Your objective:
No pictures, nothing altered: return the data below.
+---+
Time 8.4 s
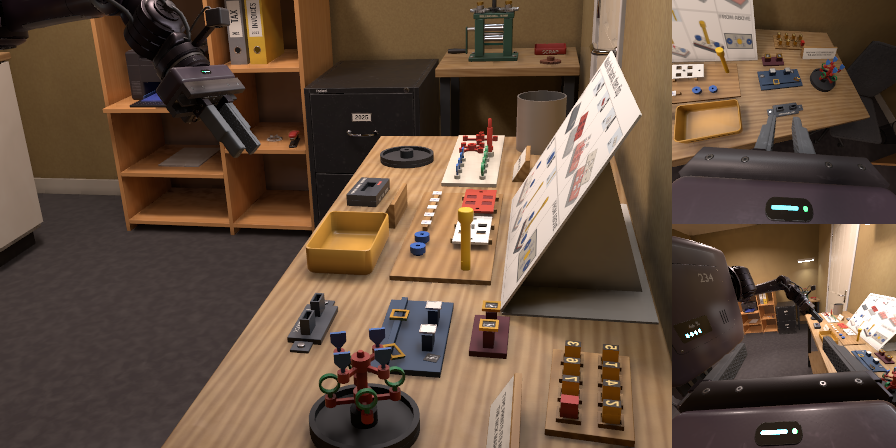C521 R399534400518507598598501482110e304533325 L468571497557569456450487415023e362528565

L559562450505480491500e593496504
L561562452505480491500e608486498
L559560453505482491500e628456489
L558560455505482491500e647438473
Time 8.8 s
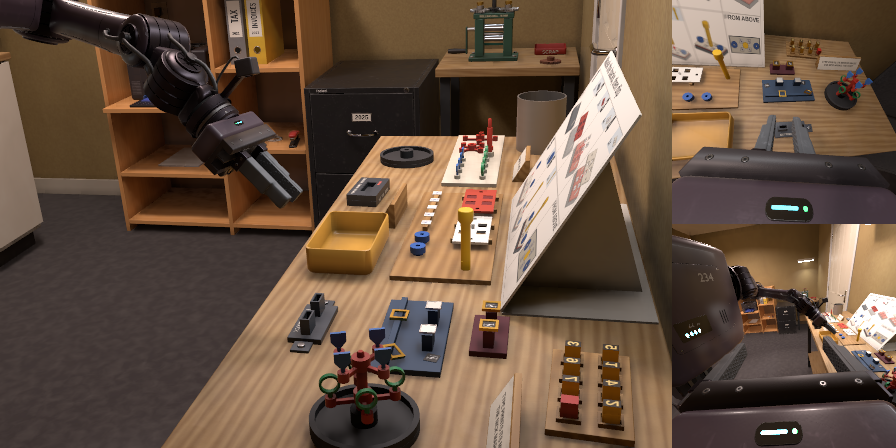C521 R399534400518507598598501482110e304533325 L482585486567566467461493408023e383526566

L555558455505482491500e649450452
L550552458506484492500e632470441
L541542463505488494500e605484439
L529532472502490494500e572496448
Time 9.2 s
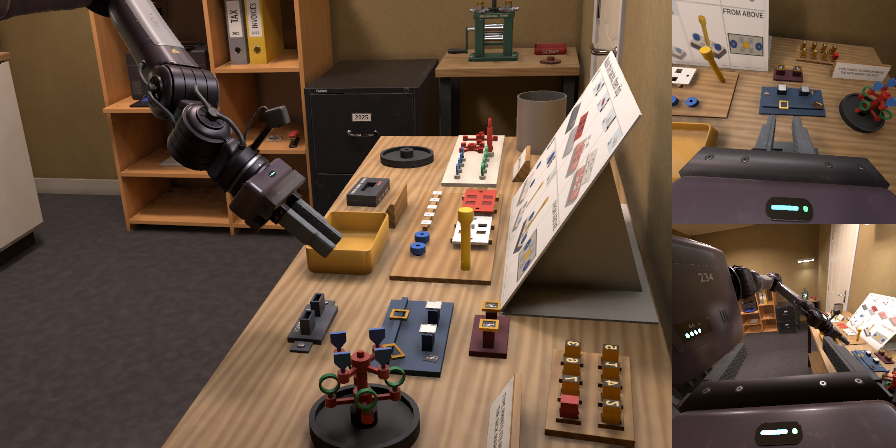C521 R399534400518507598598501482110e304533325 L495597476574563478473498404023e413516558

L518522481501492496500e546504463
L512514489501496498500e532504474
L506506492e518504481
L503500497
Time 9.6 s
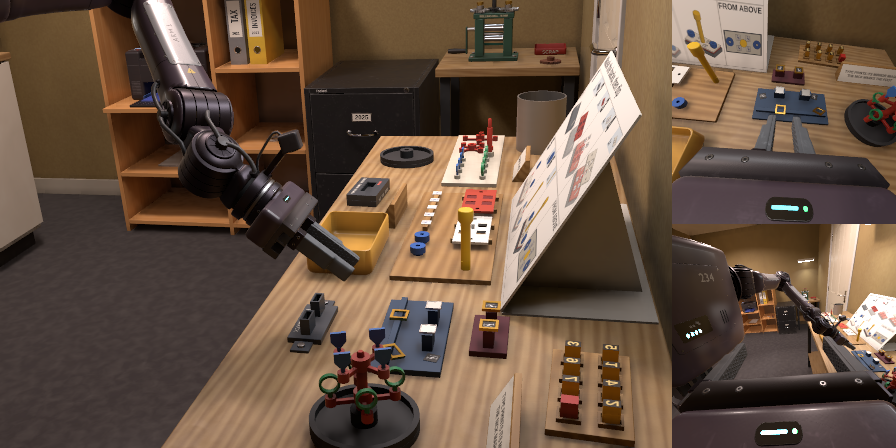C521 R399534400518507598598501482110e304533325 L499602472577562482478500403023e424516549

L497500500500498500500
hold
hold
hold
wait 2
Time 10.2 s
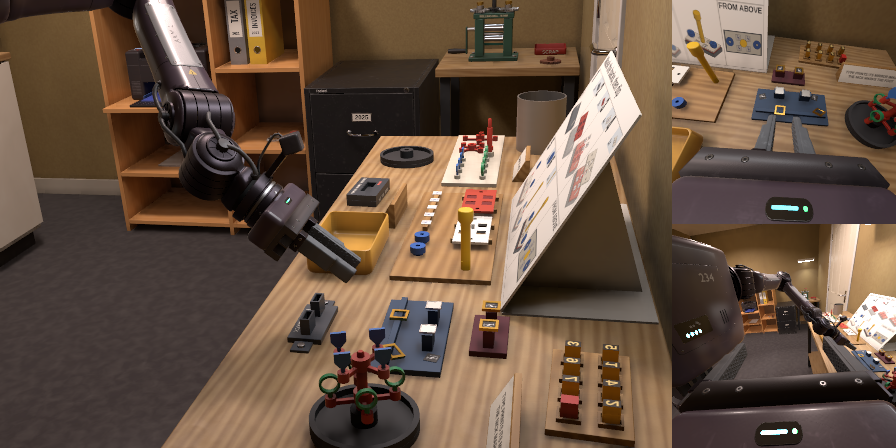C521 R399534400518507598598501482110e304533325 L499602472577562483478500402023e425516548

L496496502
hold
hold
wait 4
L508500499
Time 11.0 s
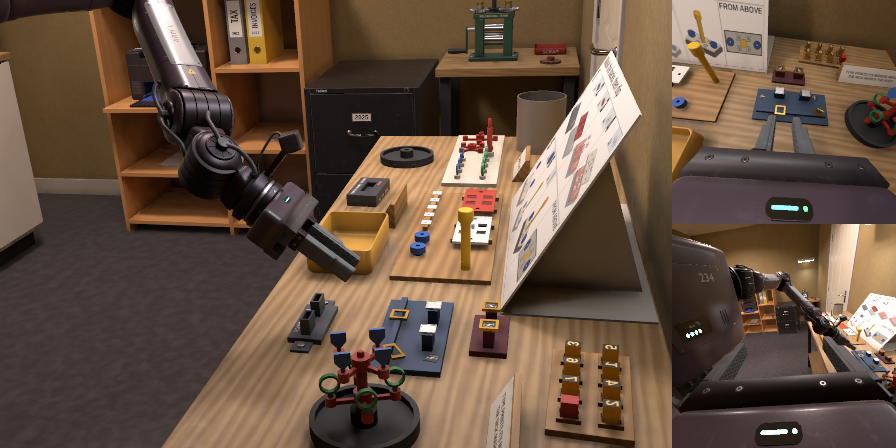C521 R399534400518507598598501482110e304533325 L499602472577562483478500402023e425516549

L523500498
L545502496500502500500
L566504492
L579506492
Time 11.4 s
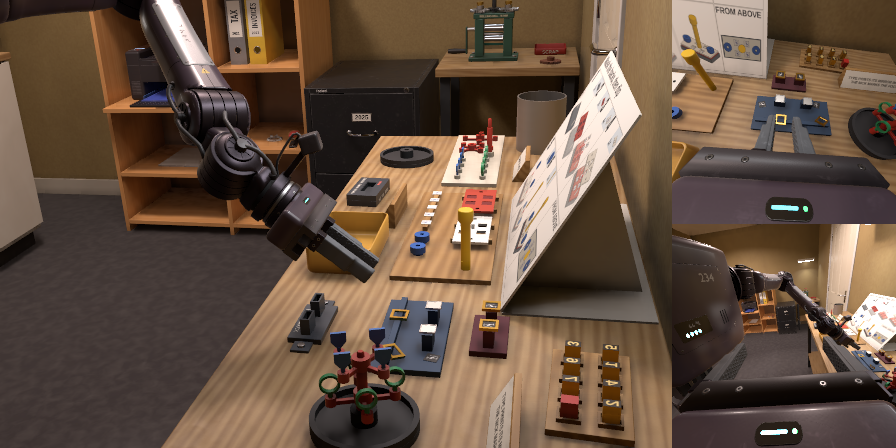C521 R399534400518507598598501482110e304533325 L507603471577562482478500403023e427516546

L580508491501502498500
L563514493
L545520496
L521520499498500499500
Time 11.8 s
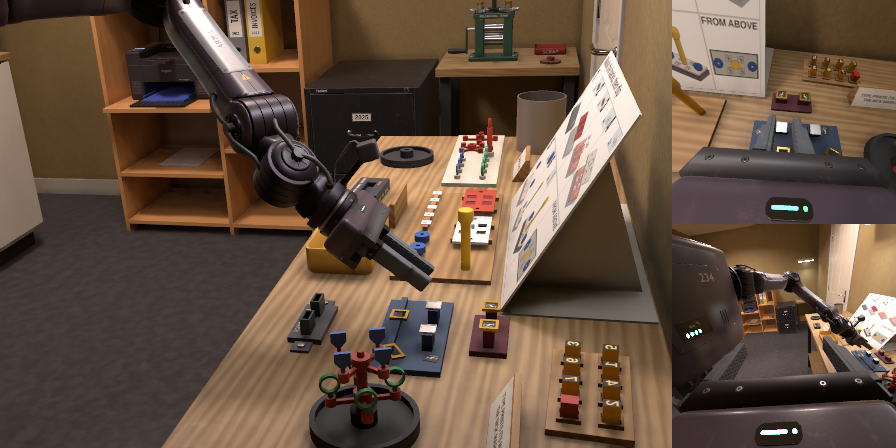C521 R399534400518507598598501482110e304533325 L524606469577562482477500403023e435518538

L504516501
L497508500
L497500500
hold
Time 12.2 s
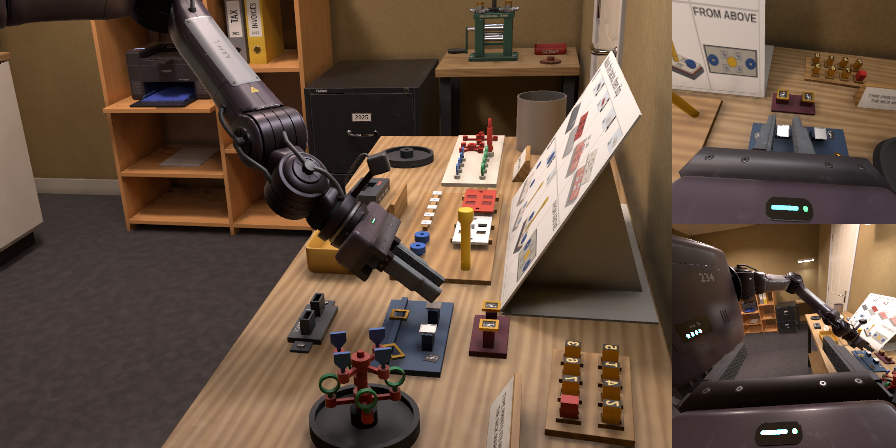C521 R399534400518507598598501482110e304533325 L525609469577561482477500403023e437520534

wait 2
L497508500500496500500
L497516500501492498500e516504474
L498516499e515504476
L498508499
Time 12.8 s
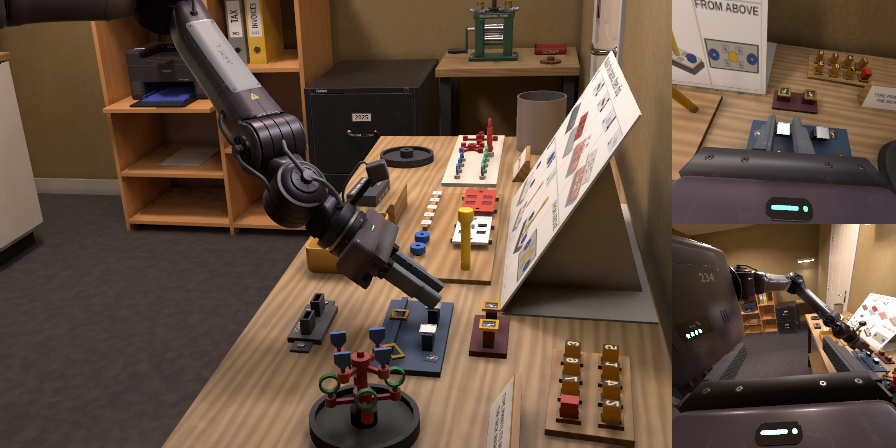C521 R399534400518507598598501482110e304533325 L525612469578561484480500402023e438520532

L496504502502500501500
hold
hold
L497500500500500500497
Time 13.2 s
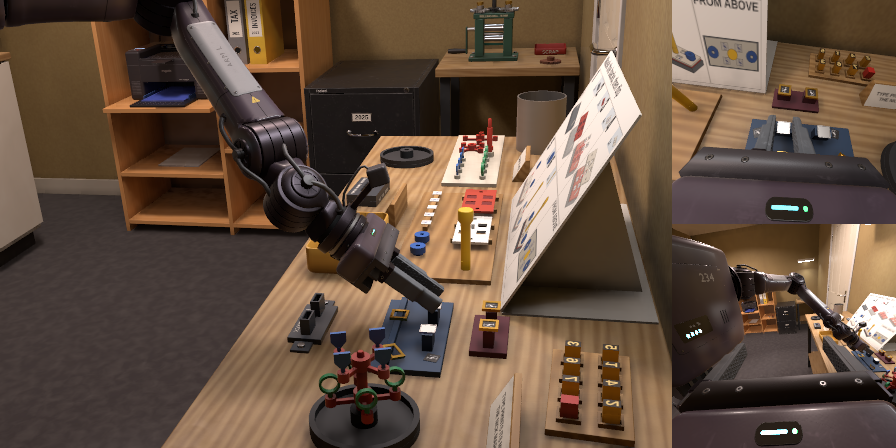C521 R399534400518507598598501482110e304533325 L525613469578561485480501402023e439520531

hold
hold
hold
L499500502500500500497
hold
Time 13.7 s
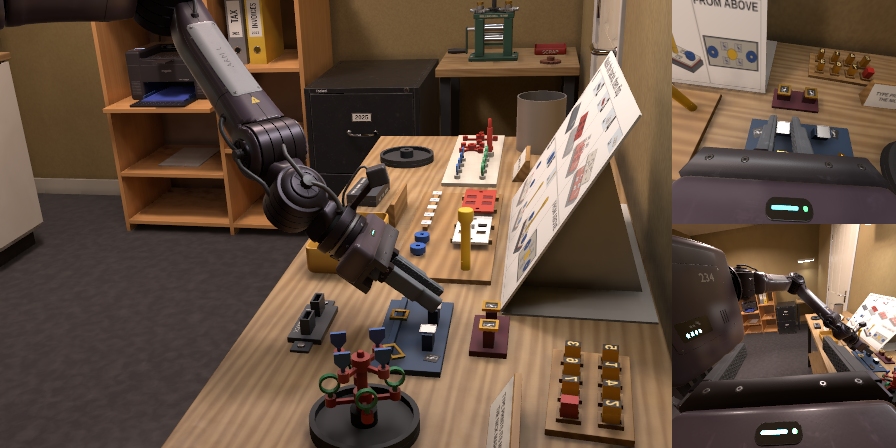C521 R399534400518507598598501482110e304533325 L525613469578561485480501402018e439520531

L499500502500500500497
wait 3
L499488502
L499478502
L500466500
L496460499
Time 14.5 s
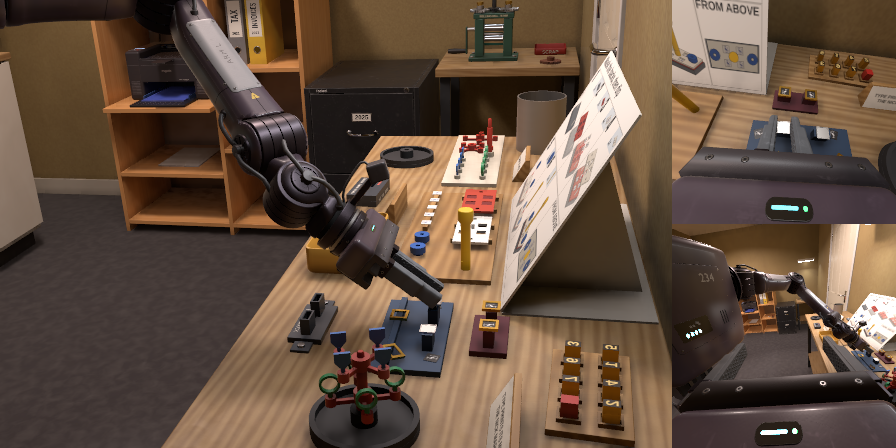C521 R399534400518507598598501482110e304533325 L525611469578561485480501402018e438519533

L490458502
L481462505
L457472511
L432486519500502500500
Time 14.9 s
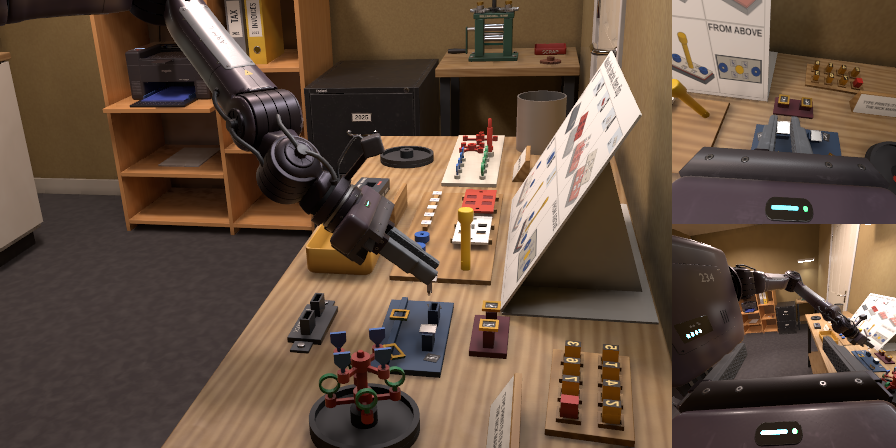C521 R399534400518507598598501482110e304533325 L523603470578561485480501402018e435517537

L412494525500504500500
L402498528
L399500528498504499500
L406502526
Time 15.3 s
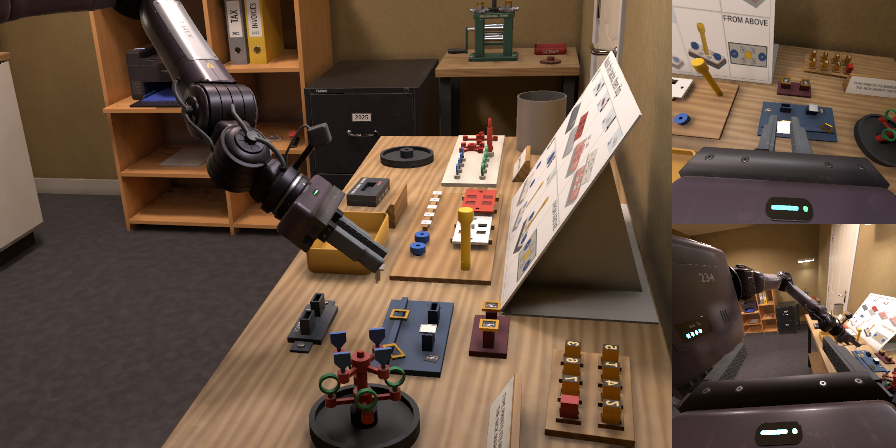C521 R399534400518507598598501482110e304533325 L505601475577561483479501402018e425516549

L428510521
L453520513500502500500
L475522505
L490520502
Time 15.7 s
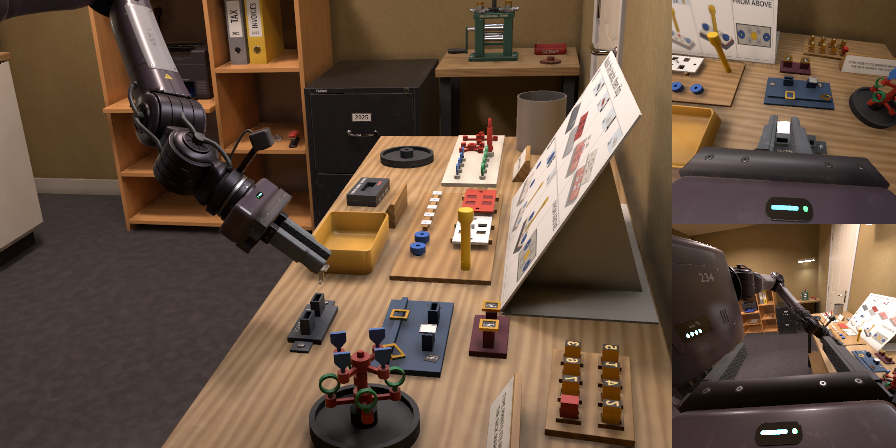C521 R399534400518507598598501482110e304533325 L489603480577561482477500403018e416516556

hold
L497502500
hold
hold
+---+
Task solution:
Time 8.4 s
C521 R399534400518507598598501482110e304533325 L468571497557569456450487415023e362528565

L559562450505480491500e593496504
L561562452505480491500e608486498
L559560453505482491500e628456489
L558560455505482491500e647438473
Time 8.8 s
C521 R399534400518507598598501482110e304533325 L482585486567566467461493408023e383526566

L555558455505482491500e649450452
L550552458506484492500e632470441
L541542463505488494500e605484439
L529532472502490494500e572496448
Time 9.2 s
C521 R399534400518507598598501482110e304533325 L495597476574563478473498404023e413516558

L518522481501492496500e546504463
L512514489501496498500e532504474
L506506492e518504481
L503500497
Time 9.6 s
C521 R399534400518507598598501482110e304533325 L499602472577562482478500403023e424516549

L497500500500498500500
hold
hold
hold
wait 2
Time 10.2 s
C521 R399534400518507598598501482110e304533325 L499602472577562483478500402023e425516548

L496496502
hold
hold
wait 4
L508500499
Time 11.0 s
C521 R399534400518507598598501482110e304533325 L499602472577562483478500402023e425516549

L523500498
L545502496500502500500
L566504492
L579506492
Time 11.4 s
C521 R399534400518507598598501482110e304533325 L507603471577562482478500403023e427516546

L580508491501502498500
L563514493
L545520496
L521520499498500499500
Time 11.8 s
C521 R399534400518507598598501482110e304533325 L524606469577562482477500403023e435518538

L504516501
L497508500
L497500500
hold
Time 12.2 s
C521 R399534400518507598598501482110e304533325 L525609469577561482477500403023e437520534

wait 2
L497508500500496500500
L497516500501492498500e516504474
L498516499e515504476
L498508499
Time 12.8 s
C521 R399534400518507598598501482110e304533325 L525612469578561484480500402023e438520532

L496504502502500501500
hold
hold
L497500500500500500497
Time 13.2 s
C521 R399534400518507598598501482110e304533325 L525613469578561485480501402023e439520531

hold
hold
hold
L499500502500500500497
hold
Time 13.7 s
C521 R399534400518507598598501482110e304533325 L525613469578561485480501402018e439520531

L499500502500500500497
wait 3
L499488502
L499478502
L500466500
L496460499
Time 14.5 s
C521 R399534400518507598598501482110e304533325 L525611469578561485480501402018e438519533

L490458502
L481462505
L457472511
L432486519500502500500
Time 14.9 s
C521 R399534400518507598598501482110e304533325 L523603470578561485480501402018e435517537

L412494525500504500500
L402498528
L399500528498504499500
L406502526
Time 15.3 s
C521 R399534400518507598598501482110e304533325 L505601475577561483479501402018e425516549

L428510521
L453520513500502500500
L475522505
L490520502
Time 15.7 s
C521 R399534400518507598598501482110e304533325 L489603480577561482477500403018e416516556

hold
L497502500
hold
hold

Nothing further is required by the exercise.